In Wang et al. (2012), a new multi-variate Least Square- Support Vector Machine (LS-SVM) model is proposed. The proposed method is compared with the existing models such as ARIMA and neural network models. SVM is a regression model used to find out the mapping between the predicted values and actual values of wind speed. The data are collected from various wind farms for a duration of 1 year. MAPE is calculated and compared. The lowest MAPE is found to be 10.06 %. Sideratos and Hatziargyriou (2007), George Sideratos et al. combine Artificial Intelligence and fuzzy logic techniques and introduce a new forecasting technique. A preliminary forecast is done using NWP and quality is estimated using fuzzy rules. Three models are developed. The preliminary model predicts wind power for the next hour using neural network whose inputs are wind speed measurements from a wind farm, wind power prediction from NWP and hour of the day for which prediction is made. The maximum error obtained is 40–50 %. This output is fed to the second model which estimates quality of NWP. Wind power from NWP is compared with the theoretical wind power obtained from power curve of wind turbine. This decides the inputs of the fuzzy model. The output of the fuzzy model provides a quality index for the NWP. In the third model, each class of wind speed is forecasted separately. The error ranges between 5 and 14 %. Catalao et al. (2011), a hybrid approach is adopted for wind power prediction combining wavelet, Particle Swam Optimization (PSO) and adaptive Network-based Fuzzy Inference System (ANFIS). The measured values of wind power are decomposed using wavelet transform. The prediction of this data is done using ANFIS. The performance is improved using PSO technique. It is used to train the parameters of membership function of ANFIS. This is to increase the accuracy of the model. The proposed model is compared with many existing models. The least MAPE obtained is 4.98 %.

In Yan et al. (2013), a new prediction model based on Gaussian Process is proposed. The computational complexity of the standard Gaussian process is reduced and is used to train the system and to predict the wind speed. This model is compared with the standard Gaussian model. It can be seen that the error has reduced tremendously. RMSE for each model is calculated and compared. 15 min ahead to 12 h ahead prediction has been carried out. Ghadi et al. (2012), a new neural network model named ICA-NN is proposed to predict wind speed. The inputs given are NWP data and data measured through SCADA. Initially, a neural network model is developed with temperature, humidity and wind speed. The weights are adjusted using Imperialist Competitive algorithm. The Mean Square Error is found to be less than 20 %. Wu et al. (2011), the wind power data obtained from a wind farm are preprocessed using Grubb’s test. This is used as input to ANN model. Grubb’s test eliminated the faulty data corresponding to outliers in the wind power or the errors in the measurement. The wind powers which are outside a predefined limit are eliminated. This is normalized and fed to RBF neural network. MAPE obtained is in the range of 7–23 % depending on the out samples of prediction.

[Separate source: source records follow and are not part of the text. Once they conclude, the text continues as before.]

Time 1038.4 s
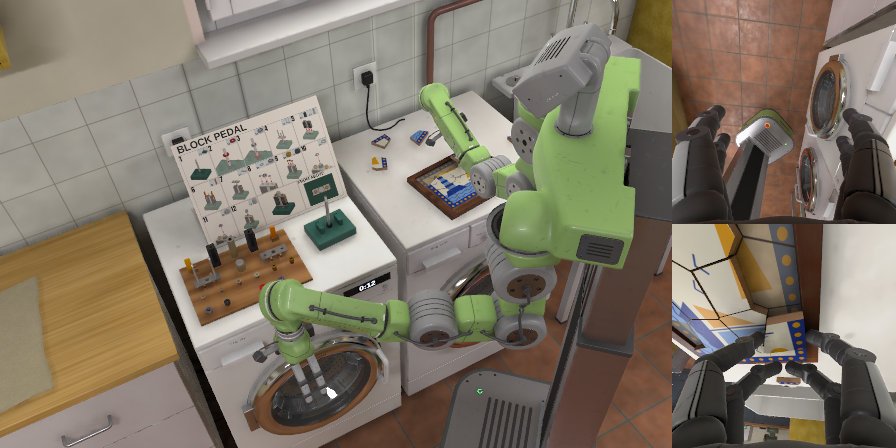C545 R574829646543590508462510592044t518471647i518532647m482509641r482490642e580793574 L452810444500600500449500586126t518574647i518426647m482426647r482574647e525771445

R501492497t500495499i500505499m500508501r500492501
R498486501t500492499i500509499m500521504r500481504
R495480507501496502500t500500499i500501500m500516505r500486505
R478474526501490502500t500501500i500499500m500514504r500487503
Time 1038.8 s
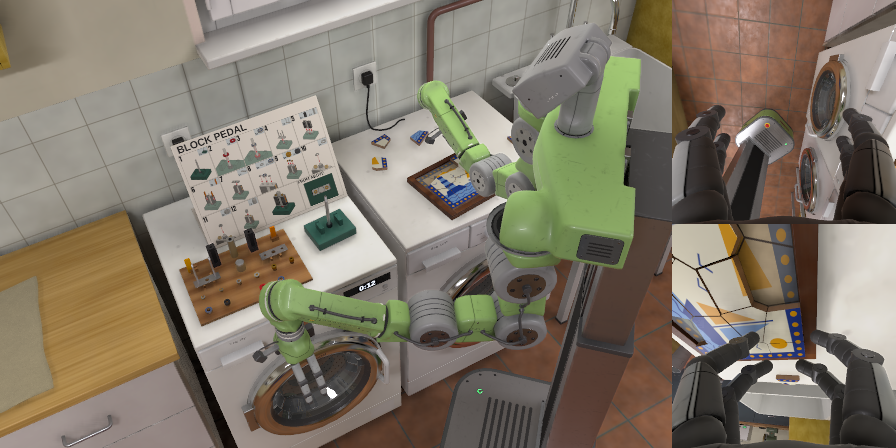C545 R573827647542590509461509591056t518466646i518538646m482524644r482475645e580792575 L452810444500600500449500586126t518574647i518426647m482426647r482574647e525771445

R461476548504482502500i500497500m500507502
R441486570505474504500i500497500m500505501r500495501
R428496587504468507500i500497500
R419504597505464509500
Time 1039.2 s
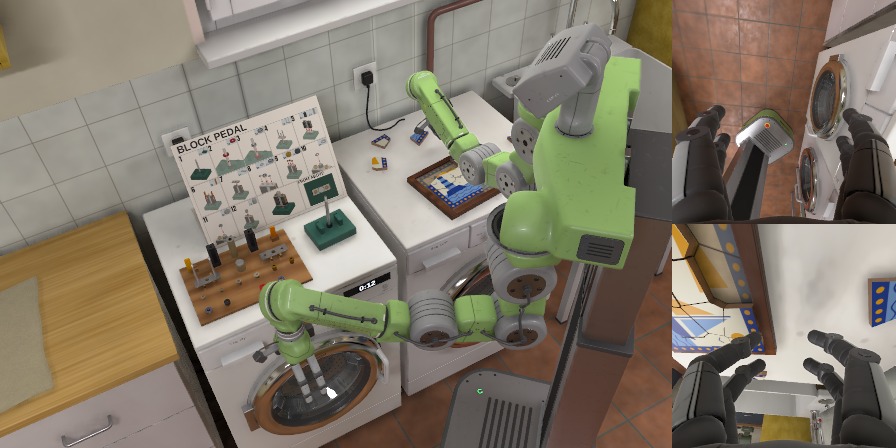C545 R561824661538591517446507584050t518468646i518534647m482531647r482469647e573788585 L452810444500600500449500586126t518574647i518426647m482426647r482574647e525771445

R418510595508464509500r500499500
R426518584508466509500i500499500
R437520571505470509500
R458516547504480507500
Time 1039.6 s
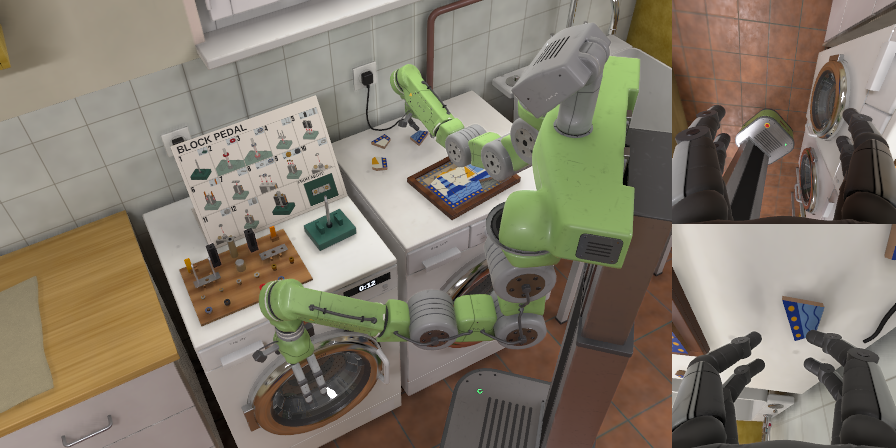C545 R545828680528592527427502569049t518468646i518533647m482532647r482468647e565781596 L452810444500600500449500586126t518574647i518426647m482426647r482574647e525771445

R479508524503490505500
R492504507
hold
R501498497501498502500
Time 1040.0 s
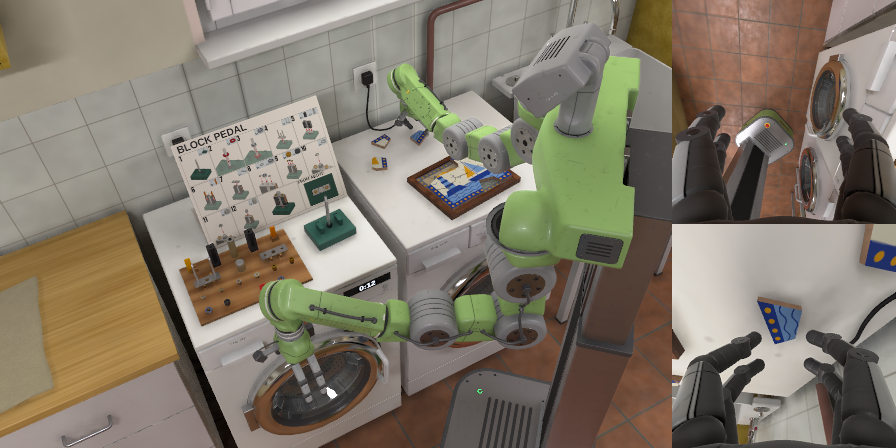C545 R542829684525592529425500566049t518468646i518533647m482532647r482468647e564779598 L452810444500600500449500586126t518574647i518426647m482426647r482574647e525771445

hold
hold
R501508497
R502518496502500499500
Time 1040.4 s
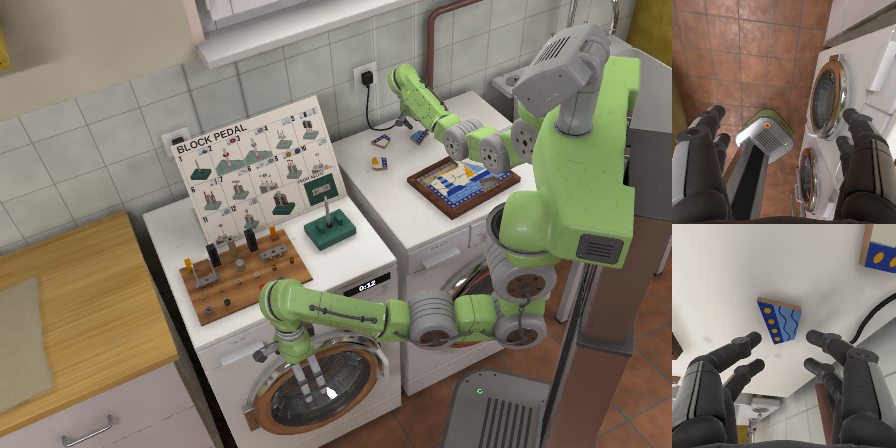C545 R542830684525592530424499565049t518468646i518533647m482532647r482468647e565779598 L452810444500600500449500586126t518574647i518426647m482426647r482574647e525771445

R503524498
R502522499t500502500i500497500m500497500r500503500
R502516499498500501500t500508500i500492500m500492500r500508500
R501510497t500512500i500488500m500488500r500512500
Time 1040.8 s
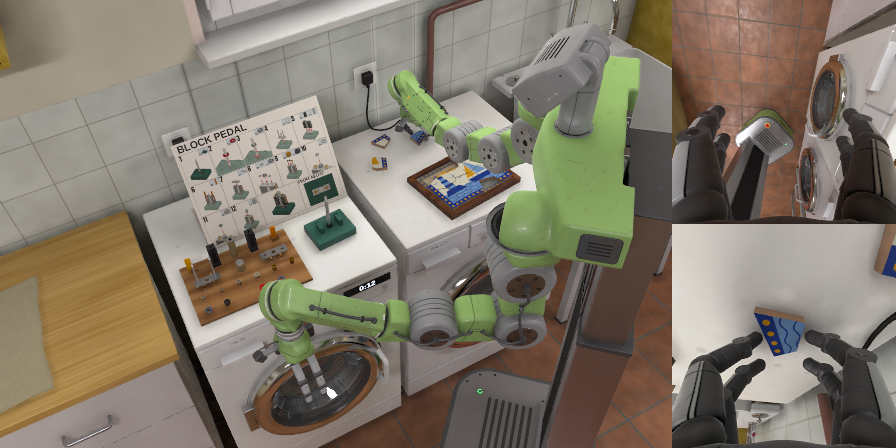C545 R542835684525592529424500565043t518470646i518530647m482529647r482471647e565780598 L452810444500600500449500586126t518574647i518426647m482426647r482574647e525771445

In this paper, a novel decomposition model is proposed to separately predict seasonal and trend components of the wind speed so as to improve the forecast as compared to the existing time series models such as ARIMA, persistence, BPNN (Back Propagation Neural Network) and TES (Triple Exponential Smoothing). The paper is organized as follows. Section "Data used" explains the data used for the proposed work. Section "Time series models for prediction" gives a detailed explanation of the various time series models. Section "Error measures" gives the basic definitions of performance parameters which are used to validate the models used in this paper. Section "Model development" gives the insight of the models developed. In section "Results and discussions", the results of the developed models are shown. The predicted wind speed is compared with the actual data and the errors are calculated for the developed models.

Data used

Two models are developed based on different time series prediction concepts and the results are compared. The data used for the proposed work were collected from a wind farm in Bagalkot, Karnataka. The recorded data consist of values of Air Temperature, Relative Humidity, pressure, wind speed and the wind direction measured for different altitudes for every minute over a period of five months. For analysis, the values at one particular altitude were considered. The choice is made based on the fact that wind velocity is higher in upper strata of atmosphere thereby having more potential to generate wind energy Holland (1977). The data as such consisted of more than 150 thousand points. Each of them had been measured with an interval of approximately 1 min. It was observed that some points were not exactly spaced at that interval. Thus, the data were averaged for an interval of 10 min to reduce the number of data points as well as to have a uniform time interval. It has been found from the study made on the data that the accuracy of the forecast depends on the type of the model and the selection of forecast interval. Thus, every model developed has been trained with different sets of data. The available data included wind speed for a duration of 5 months from February 2013 through June 2013. Every model was trained with three different sets of data.
  1. 1.

    1 Month data for the month of May was used to predict the wind speed for the first day of June.

     
  2. 2.

    2 Months data for the months of April and May was used to predict the wind speed for the first day of June.

     
  3. 3.

    4 Months data for the months of February through May was used to predict the wind speed for the first day of June.

     

Time series models for prediction

Time series analysis comprises of methods for analyzing time series data to extract meaningful statistics and other characteristics of the data.Sobu and Wu (2012), Kang et al. (2011), Mori and Takahashi (2012). The main types of time series models include—parametric and non-parametric time series models. The parametric approaches assume that the underlying stationary stochastic process has a certain structure which can be described using a small number of parameters Huang and Lu (2010). All the time series models used in this paper are parametric models, described as below Douglas and Kulahci (2008).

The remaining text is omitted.